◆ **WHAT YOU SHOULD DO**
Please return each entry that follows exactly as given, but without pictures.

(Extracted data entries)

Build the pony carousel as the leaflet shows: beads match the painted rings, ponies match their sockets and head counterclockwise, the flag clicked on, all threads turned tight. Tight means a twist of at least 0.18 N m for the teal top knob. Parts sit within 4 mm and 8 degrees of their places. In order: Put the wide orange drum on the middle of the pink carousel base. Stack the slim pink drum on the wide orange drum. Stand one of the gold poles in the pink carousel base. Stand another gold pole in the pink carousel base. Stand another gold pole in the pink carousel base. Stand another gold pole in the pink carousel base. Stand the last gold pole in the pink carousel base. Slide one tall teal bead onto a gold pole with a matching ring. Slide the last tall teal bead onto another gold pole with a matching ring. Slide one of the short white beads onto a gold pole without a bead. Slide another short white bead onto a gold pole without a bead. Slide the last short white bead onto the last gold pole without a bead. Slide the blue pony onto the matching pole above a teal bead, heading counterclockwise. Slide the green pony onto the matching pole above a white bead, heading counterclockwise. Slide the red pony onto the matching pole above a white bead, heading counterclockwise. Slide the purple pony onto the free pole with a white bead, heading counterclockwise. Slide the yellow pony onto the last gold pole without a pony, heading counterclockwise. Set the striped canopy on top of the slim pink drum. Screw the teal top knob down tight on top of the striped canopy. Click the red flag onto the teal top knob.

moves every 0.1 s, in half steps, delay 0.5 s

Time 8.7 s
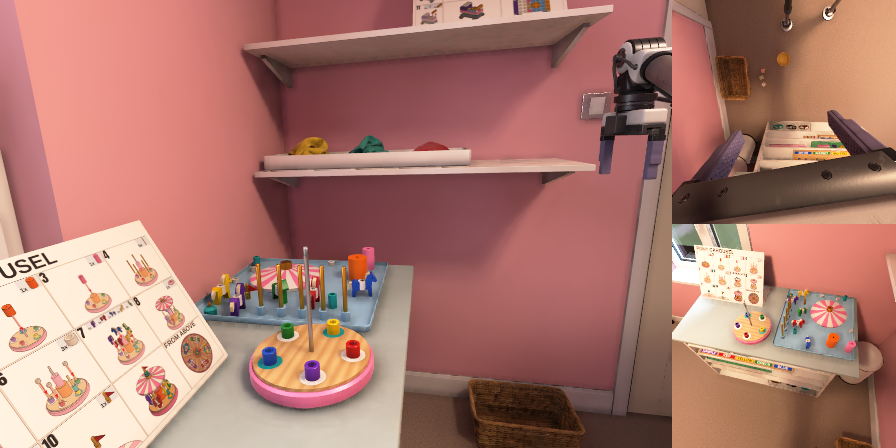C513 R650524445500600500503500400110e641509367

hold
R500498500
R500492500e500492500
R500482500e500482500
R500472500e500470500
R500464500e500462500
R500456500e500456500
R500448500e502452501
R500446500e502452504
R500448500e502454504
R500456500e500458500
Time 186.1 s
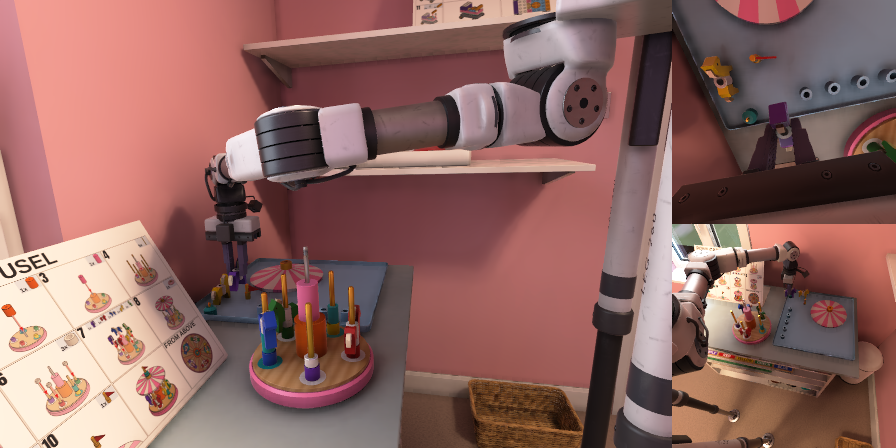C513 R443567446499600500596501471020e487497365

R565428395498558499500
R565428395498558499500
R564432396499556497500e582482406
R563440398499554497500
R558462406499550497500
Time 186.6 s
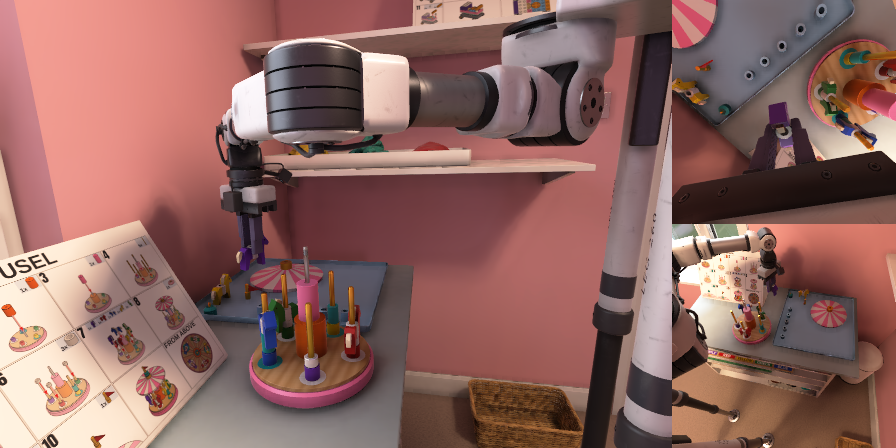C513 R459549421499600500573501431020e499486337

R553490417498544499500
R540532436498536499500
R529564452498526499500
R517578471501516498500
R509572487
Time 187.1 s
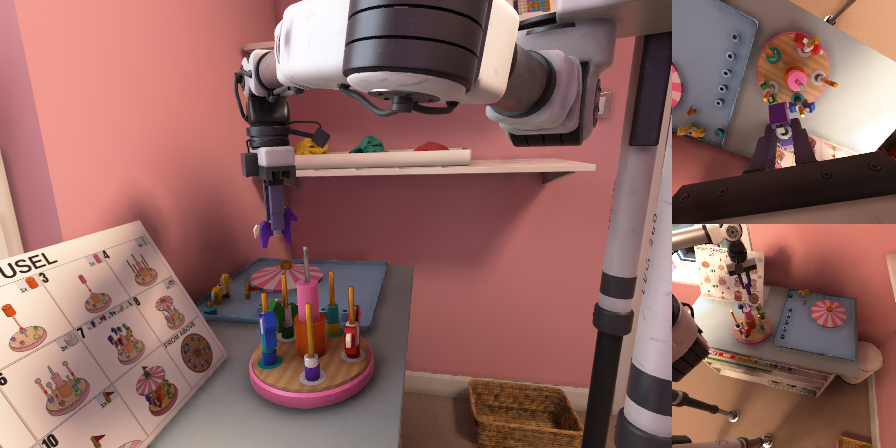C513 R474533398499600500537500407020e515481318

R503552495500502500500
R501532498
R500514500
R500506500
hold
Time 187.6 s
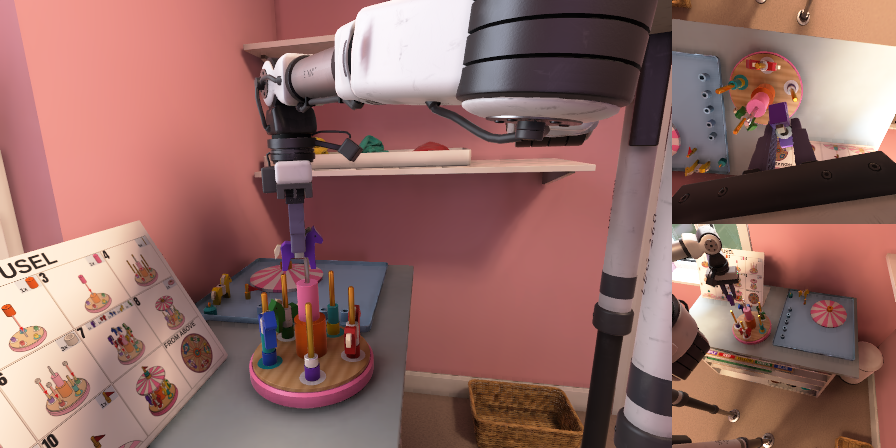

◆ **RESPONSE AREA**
Build the pony carousel as the leaflet shows: beads match the painted rings, ponies match their sockets and head counterclockwise, the flag clicked on, all threads turned tight. Tight means a twist of at least 0.18 N m for the teal top knob. Parts sit within 4 mm and 8 degrees of their places. In order: Put the wide orange drum on the middle of the pink carousel base. Stack the slim pink drum on the wide orange drum. Stand one of the gold poles in the pink carousel base. Stand another gold pole in the pink carousel base. Stand another gold pole in the pink carousel base. Stand another gold pole in the pink carousel base. Stand the last gold pole in the pink carousel base. Slide one tall teal bead onto a gold pole with a matching ring. Slide the last tall teal bead onto another gold pole with a matching ring. Slide one of the short white beads onto a gold pole without a bead. Slide another short white bead onto a gold pole without a bead. Slide the last short white bead onto the last gold pole without a bead. Slide the blue pony onto the matching pole above a teal bead, heading counterclockwise. Slide the green pony onto the matching pole above a white bead, heading counterclockwise. Slide the red pony onto the matching pole above a white bead, heading counterclockwise. Slide the purple pony onto the free pole with a white bead, heading counterclockwise. Slide the yellow pony onto the last gold pole without a pony, heading counterclockwise. Set the striped canopy on top of the slim pink drum. Screw the teal top knob down tight on top of the striped canopy. Click the red flag onto the teal top knob.

moves every 0.1 s, in half steps, delay 0.5 s

Time 8.7 s
C513 R650524445500600500503500400110e641509367

hold
R500498500
R500492500e500492500
R500482500e500482500
R500472500e500470500
R500464500e500462500
R500456500e500456500
R500448500e502452501
R500446500e502452504
R500448500e502454504
R500456500e500458500
Time 186.1 s
C513 R443567446499600500596501471020e487497365

R565428395498558499500
R565428395498558499500
R564432396499556497500e582482406
R563440398499554497500
R558462406499550497500
Time 186.6 s
C513 R459549421499600500573501431020e499486337

R553490417498544499500
R540532436498536499500
R529564452498526499500
R517578471501516498500
R509572487
Time 187.1 s
C513 R474533398499600500537500407020e515481318

R503552495500502500500
R501532498
R500514500
R500506500
hold
Time 187.6 s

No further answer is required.